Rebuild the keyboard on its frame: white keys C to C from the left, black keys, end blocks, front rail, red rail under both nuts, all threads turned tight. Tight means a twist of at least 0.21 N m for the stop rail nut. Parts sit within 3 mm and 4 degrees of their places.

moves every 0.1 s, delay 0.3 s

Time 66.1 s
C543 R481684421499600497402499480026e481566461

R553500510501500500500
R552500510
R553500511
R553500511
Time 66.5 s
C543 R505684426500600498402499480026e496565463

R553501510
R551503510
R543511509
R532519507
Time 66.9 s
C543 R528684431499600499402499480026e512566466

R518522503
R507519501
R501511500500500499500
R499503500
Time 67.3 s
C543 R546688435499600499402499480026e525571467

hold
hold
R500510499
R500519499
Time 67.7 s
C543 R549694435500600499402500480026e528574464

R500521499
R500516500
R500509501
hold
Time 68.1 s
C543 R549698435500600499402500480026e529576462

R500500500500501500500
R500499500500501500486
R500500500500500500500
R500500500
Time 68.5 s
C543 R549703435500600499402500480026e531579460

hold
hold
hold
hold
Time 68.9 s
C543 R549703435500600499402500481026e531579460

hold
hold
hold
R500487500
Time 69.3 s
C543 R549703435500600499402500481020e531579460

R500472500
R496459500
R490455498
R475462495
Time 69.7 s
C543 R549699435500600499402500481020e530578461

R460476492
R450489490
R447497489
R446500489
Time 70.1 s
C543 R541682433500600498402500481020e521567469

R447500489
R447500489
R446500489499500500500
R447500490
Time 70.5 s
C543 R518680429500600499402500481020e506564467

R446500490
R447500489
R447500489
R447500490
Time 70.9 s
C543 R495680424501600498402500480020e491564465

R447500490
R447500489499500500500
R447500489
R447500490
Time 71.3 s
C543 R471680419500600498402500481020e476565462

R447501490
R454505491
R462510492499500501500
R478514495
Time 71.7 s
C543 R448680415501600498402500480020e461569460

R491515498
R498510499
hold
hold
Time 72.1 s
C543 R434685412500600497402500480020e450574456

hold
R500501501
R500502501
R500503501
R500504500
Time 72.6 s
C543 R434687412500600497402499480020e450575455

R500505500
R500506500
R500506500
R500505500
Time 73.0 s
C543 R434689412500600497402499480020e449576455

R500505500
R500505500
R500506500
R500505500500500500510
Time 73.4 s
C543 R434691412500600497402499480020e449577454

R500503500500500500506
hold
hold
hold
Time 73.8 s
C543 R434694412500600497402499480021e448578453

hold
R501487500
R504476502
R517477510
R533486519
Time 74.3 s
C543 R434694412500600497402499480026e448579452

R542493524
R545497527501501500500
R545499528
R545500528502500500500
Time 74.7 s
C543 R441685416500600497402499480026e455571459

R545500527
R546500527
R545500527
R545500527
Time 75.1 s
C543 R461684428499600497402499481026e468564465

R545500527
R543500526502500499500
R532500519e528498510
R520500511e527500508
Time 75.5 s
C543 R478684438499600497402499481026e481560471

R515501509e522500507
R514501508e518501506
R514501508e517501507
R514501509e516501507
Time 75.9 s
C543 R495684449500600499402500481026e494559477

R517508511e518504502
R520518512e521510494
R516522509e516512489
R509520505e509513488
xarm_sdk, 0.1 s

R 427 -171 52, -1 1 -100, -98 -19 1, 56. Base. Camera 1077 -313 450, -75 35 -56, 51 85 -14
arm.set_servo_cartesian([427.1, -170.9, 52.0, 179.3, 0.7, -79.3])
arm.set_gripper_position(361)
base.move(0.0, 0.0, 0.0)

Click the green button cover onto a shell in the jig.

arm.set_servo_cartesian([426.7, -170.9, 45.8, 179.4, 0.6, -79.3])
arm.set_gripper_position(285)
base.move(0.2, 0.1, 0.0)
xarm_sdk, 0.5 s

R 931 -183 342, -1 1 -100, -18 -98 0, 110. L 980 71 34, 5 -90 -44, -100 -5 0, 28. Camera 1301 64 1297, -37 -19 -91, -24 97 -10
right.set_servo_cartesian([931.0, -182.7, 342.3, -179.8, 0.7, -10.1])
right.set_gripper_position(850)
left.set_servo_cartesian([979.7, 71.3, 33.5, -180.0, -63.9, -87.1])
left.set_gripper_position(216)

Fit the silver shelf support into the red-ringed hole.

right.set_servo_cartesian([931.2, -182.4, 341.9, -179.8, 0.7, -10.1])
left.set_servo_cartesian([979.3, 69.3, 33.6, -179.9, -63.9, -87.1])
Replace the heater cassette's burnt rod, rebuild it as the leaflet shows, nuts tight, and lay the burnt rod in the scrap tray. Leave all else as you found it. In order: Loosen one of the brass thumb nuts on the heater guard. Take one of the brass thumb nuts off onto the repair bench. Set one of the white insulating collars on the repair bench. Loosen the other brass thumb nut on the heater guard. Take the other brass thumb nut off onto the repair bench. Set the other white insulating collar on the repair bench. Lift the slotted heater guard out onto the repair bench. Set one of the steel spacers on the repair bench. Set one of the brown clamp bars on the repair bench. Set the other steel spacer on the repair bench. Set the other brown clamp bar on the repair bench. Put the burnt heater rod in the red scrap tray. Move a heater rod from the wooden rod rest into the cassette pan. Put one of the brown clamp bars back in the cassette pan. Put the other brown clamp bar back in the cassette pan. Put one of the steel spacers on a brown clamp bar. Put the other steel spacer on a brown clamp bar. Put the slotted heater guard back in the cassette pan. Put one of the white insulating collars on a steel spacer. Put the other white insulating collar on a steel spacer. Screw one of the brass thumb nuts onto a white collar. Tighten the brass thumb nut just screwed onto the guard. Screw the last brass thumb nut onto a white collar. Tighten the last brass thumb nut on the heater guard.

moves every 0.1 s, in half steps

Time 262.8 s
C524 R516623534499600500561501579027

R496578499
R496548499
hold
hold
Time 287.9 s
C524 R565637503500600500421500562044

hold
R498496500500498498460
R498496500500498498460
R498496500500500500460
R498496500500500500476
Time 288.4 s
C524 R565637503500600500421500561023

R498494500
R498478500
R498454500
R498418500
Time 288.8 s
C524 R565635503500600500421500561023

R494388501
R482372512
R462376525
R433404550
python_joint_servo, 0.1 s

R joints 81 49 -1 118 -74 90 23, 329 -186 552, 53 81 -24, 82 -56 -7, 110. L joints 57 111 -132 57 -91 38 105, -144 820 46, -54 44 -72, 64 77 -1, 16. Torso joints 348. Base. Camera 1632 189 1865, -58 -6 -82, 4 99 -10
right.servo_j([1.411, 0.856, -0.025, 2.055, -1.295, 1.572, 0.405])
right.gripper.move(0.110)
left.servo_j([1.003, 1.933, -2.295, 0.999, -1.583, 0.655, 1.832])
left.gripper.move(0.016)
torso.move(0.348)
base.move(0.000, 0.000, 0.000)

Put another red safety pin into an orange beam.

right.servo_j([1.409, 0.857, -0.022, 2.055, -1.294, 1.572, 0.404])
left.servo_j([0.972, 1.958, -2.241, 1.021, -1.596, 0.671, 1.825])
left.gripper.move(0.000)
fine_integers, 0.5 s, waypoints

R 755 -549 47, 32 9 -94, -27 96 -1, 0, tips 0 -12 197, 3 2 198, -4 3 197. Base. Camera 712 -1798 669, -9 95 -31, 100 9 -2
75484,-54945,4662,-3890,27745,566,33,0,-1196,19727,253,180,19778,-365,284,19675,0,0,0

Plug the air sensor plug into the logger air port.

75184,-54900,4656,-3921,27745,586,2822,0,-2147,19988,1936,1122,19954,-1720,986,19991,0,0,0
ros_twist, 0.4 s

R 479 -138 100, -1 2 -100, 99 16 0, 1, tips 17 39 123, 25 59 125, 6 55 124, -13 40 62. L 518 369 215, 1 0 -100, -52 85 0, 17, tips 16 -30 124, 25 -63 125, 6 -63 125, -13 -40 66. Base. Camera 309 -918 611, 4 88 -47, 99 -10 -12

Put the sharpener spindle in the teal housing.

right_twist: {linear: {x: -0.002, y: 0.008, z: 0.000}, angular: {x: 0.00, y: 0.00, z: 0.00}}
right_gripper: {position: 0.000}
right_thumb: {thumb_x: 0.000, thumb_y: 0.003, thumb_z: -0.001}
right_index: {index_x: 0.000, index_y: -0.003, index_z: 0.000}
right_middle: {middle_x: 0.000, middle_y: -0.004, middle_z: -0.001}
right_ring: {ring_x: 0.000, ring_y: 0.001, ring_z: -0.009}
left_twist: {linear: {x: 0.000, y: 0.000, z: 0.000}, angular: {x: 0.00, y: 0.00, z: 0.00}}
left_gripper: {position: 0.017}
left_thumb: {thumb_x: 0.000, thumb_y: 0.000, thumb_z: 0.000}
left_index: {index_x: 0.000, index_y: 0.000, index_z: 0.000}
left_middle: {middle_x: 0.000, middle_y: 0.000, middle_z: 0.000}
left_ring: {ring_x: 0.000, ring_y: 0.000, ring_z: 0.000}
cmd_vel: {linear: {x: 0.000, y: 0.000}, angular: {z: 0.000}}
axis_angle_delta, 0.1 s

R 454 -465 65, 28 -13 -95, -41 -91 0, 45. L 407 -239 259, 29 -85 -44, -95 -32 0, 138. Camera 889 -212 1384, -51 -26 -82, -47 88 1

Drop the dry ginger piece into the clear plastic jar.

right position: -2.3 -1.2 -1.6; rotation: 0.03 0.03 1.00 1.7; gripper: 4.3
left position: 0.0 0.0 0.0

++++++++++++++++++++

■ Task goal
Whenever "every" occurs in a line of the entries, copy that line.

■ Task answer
moves every 0.1 s, delay 0.3 s
moves every 0.1 s, in half steps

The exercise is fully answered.